European Parliament proposes tough behavioural ad rules
joel at jdh.myzen.co.uk
Sat Nov 13 12:32:20 GMT 2010
> -----Original Message-----
> From: ukcrypto-bounces at chiark.greenend.org.uk [mailto:ukcrypto-
> bounces at chiark.greenend.org.uk] On Behalf Of Nicholas Bohm
> Sent: 13 November 2010 11:25
> To: UK Cryptography Policy Discussion Group
> Subject: Re: European Parliament proposes tough behavioural ad rules
> On 12/11/2010 14:28, Roland Perry wrote:
> > require advertisements sent by e-mail to contain an automatic
> > link enabling the recipient to refuse all further advertising
> > Again, isn't this already the law (if the sending of the email was
> > legal in the first place)?
> I didn't know it was the law (is it?), but just as one shouldn't reply to
> because it encourages the sender, so - a fortiori - one shouldn't visit
> spammer's webpage, which could do even more harm.
> This therefore seems a clueless suggestion.
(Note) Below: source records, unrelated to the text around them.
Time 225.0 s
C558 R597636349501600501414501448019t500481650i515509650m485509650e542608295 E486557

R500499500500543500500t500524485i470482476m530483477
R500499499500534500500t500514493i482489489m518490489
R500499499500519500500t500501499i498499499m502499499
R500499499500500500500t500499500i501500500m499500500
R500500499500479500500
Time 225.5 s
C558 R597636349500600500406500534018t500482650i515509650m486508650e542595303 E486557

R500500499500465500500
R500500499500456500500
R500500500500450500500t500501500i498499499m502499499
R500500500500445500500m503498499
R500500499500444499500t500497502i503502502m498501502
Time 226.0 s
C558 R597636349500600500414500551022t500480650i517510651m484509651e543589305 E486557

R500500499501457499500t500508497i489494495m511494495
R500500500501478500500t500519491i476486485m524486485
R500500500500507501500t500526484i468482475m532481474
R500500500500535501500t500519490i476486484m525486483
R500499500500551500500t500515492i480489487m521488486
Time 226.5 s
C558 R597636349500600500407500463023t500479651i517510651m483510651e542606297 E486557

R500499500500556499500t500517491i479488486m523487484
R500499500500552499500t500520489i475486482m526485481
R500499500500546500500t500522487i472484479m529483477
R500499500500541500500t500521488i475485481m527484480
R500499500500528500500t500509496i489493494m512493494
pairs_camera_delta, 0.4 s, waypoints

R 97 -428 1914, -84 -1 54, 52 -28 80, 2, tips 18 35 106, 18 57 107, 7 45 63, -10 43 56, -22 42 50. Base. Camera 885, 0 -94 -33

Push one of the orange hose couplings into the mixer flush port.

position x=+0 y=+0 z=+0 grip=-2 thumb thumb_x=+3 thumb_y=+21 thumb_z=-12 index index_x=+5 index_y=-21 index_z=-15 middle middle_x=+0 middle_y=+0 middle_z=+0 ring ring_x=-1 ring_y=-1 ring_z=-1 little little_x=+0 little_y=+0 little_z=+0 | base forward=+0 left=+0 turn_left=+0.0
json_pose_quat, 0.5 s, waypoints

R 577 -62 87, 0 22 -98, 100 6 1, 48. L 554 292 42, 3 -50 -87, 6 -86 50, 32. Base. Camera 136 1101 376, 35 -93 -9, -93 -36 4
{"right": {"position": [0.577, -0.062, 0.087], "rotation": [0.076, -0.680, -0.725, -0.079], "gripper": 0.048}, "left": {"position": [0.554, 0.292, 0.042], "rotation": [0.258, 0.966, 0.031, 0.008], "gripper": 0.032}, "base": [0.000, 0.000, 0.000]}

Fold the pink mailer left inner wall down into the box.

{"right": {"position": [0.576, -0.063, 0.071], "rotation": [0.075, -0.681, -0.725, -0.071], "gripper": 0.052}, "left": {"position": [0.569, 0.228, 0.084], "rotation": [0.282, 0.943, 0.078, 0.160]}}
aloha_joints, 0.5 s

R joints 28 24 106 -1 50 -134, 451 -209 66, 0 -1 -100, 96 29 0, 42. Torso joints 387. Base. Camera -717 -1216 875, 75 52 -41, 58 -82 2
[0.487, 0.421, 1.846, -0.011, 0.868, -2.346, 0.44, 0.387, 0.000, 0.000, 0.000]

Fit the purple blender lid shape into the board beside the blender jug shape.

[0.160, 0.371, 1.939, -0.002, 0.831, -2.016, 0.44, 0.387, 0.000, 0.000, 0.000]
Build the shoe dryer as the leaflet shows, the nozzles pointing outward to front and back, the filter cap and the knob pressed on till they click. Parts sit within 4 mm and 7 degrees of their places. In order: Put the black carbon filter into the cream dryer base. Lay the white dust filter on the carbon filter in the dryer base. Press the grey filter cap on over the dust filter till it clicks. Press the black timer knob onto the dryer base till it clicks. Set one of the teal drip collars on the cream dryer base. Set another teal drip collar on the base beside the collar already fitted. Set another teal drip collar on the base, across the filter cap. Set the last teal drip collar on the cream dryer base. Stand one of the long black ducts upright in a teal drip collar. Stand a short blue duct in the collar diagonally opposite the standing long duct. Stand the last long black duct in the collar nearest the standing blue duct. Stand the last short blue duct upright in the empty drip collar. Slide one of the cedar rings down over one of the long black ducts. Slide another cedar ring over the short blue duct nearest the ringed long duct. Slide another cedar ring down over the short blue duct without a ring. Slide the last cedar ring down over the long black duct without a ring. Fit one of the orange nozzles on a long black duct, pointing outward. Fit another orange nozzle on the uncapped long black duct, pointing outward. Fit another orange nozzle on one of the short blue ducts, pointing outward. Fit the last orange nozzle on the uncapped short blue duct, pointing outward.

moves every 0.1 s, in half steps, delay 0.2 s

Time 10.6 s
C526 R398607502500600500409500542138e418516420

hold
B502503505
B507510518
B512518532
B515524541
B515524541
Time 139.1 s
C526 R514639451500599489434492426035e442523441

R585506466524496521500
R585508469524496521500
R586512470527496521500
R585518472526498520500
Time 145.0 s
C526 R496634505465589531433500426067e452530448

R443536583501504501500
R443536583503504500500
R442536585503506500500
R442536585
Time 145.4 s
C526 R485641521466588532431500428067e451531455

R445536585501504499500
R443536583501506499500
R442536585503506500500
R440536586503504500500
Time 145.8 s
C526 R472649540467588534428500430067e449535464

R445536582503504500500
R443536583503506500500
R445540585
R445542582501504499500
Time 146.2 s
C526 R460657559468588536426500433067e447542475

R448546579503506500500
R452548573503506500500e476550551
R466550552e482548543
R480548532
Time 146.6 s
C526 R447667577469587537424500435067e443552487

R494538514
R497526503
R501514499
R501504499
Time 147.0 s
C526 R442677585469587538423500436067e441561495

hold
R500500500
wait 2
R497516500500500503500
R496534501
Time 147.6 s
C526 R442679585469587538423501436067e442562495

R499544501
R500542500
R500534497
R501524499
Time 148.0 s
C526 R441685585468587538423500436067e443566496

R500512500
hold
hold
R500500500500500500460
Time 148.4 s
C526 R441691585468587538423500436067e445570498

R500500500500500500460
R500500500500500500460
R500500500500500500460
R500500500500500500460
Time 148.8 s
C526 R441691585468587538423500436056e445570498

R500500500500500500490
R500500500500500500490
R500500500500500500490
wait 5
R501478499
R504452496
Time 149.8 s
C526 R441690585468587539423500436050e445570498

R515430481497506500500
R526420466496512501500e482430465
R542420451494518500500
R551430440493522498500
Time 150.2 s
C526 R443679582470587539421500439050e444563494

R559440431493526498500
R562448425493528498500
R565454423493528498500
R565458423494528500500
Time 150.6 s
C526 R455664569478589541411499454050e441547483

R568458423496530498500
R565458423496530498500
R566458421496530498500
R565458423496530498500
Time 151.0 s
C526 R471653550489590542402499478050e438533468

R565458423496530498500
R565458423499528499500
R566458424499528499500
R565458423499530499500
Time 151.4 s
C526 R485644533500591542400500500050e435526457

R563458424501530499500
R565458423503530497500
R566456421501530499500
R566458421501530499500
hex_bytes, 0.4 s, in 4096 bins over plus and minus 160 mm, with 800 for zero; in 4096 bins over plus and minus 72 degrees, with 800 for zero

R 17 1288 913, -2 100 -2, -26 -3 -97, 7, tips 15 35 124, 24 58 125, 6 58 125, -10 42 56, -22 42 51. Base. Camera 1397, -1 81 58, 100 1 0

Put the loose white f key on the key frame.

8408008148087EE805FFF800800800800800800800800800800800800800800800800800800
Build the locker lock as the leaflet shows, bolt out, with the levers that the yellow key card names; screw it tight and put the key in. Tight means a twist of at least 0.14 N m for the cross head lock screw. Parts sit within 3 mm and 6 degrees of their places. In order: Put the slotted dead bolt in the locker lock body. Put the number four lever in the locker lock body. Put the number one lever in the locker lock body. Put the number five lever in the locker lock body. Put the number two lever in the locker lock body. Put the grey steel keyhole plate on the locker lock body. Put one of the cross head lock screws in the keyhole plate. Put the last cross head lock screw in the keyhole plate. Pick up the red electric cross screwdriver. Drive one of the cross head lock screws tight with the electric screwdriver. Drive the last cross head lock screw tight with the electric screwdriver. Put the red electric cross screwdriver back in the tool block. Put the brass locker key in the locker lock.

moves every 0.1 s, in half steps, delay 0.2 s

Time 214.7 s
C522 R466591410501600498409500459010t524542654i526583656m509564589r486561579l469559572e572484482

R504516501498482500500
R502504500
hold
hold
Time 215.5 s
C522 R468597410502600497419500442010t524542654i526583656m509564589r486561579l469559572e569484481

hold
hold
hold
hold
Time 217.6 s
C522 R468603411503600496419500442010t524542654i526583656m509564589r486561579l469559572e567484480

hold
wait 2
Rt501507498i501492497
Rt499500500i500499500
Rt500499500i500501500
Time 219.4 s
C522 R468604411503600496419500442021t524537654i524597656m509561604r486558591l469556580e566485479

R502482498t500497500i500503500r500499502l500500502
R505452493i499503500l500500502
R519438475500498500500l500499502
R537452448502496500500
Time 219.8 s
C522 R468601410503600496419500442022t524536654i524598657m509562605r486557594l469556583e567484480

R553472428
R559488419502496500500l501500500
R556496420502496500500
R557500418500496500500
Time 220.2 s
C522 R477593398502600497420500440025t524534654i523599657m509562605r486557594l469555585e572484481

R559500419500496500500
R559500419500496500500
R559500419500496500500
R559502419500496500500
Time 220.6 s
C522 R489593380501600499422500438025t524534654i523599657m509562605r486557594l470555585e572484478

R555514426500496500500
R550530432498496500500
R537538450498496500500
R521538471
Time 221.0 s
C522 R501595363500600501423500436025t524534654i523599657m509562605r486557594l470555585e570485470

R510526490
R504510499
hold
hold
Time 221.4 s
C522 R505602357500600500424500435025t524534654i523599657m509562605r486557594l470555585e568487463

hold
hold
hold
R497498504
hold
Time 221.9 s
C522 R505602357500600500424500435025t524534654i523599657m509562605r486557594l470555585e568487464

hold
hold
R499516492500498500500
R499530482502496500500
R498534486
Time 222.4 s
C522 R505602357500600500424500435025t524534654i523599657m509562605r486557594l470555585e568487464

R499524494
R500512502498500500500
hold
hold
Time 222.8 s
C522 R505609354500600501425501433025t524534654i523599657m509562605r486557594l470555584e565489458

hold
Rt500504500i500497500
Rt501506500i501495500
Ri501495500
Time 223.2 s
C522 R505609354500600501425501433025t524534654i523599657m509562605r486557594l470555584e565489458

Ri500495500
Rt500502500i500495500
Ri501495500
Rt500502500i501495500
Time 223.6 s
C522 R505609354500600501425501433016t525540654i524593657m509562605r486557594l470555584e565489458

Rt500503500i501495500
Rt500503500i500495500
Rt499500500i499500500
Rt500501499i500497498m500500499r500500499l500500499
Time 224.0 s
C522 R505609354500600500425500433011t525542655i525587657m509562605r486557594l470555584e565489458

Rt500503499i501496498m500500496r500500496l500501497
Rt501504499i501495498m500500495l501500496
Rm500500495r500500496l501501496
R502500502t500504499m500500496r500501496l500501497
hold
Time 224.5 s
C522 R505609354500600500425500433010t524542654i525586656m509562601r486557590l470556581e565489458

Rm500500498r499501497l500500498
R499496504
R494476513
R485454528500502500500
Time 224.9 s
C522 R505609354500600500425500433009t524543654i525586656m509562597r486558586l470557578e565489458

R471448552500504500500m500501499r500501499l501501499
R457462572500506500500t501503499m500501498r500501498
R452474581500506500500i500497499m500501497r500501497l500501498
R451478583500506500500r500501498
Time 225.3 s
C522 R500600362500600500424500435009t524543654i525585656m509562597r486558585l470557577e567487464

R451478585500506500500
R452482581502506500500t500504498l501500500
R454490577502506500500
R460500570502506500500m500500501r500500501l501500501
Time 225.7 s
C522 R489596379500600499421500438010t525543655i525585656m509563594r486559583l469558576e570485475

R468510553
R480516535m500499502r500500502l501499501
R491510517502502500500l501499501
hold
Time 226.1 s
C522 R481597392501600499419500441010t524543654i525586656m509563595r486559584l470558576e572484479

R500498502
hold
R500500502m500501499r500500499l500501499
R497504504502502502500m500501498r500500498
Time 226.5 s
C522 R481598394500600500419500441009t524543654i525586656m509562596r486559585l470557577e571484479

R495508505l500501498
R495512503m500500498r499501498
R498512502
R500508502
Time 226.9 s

It's (almost) required if the sender is relying on PECR reg. 22(3) rather
than reg. 22(2).
If the recipient has notified the sender that he consents to receiving the
e-mails, there's no requirement to provide an unsubscribe mechanism (reg
22(2)). However, if the sender is relying on reg 22(3) (i.e. the sender has
obtained the recipient's contact details through negotiations for sale of a
product/service, and the communication is about similar products/services),
reg 22(3)(c) requires that the recipient be given a "simple means" of
refusing further e-mails at the time of each e-mail. The refusal mechanism
must also be free of charge, other than the costs of transmitting the
refusal. This doesn't explicitly require the inclusion of an automatic link
in each e-mail (hence "almost"), but it's obviously the most straightforward
way - I can see "log on to your account on our website, go to your account
details and click 'unsubscribe'" as qualifying as "simple means".